Miłość i chemia
Dodane przez Maria dnia 01.02.2009 15:27
Dziś mówią, że nie ma miłości prawdziwej,
że chemia działa na wszystko,
chcąc sprawdzić by dowieść czy to jest możliwe
realnie przedstawić zjawisko
musiałam się cofnąć do Mendelejewa,
poszperać w protonach i w molach,
w tablicach wymacać co piszczy w szeregach,
gdzie kryją się moce Amora.

Podstępnie wybrałam metodę i miejsce
na randkę iść z każdym pierwiastkiem
który z nich porazić potrafi że zechcę,

że choćby miłości namiastkę...

Od grupy zerowej zaczęłam wybierać
hel, neon, tu argon, tam krypton
odpuszczam już xenon i radon o psia mać!
To gazy.

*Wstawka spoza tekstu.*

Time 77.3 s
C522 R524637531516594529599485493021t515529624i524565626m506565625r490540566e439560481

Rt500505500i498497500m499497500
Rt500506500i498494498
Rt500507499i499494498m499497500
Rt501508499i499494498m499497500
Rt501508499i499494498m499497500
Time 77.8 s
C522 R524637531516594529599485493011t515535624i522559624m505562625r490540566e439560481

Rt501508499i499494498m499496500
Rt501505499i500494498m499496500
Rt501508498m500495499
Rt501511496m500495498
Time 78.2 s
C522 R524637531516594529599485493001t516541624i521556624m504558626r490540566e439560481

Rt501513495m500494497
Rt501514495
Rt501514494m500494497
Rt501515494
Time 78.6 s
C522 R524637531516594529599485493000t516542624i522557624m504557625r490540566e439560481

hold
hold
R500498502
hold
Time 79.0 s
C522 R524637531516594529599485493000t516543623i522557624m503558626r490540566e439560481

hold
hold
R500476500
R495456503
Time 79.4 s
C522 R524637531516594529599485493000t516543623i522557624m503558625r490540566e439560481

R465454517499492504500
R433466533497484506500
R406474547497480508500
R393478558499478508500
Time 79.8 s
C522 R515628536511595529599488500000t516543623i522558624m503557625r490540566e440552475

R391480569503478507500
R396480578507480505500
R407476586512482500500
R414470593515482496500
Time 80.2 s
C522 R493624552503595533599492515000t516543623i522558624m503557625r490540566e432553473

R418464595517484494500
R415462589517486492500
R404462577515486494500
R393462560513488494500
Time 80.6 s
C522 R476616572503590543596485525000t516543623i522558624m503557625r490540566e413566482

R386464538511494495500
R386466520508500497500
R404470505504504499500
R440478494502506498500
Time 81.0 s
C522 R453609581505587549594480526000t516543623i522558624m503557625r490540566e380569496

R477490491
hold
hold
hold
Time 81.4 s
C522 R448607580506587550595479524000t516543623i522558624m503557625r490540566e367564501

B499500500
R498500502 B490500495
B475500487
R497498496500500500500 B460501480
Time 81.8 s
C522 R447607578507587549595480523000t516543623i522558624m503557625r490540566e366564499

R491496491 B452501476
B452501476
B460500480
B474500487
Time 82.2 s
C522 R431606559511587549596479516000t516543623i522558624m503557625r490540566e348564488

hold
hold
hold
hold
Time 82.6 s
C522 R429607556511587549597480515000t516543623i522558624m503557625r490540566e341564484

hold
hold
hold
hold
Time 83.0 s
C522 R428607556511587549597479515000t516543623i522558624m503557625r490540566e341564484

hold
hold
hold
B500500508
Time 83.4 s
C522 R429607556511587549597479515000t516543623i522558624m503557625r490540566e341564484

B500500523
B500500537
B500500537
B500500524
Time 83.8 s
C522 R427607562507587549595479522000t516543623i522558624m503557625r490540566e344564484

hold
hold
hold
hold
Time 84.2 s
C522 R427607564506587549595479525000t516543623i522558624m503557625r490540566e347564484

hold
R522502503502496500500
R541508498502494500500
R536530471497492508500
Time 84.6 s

Tu pachnie mi kryptą.

Więc skaczę do szóstej gdzie tlen umieszczony
tam polon i siarka, poza tym
molibden z wolframem i tellur z cyrkonem
pod tlenem zaś selen zdziwiony.

A selen ma kolor zielony i symbol chemiczny es e
zielony jest jak twoje oczy, zielony jak oczy twe.

W selenie dojrzałam twój uśmiech przelotny,
a oddech wyczułam twój w tlenie
ni srebro, ni złoto, to wszystko głupoty

Twój uśmiech jest iskrą codziennie.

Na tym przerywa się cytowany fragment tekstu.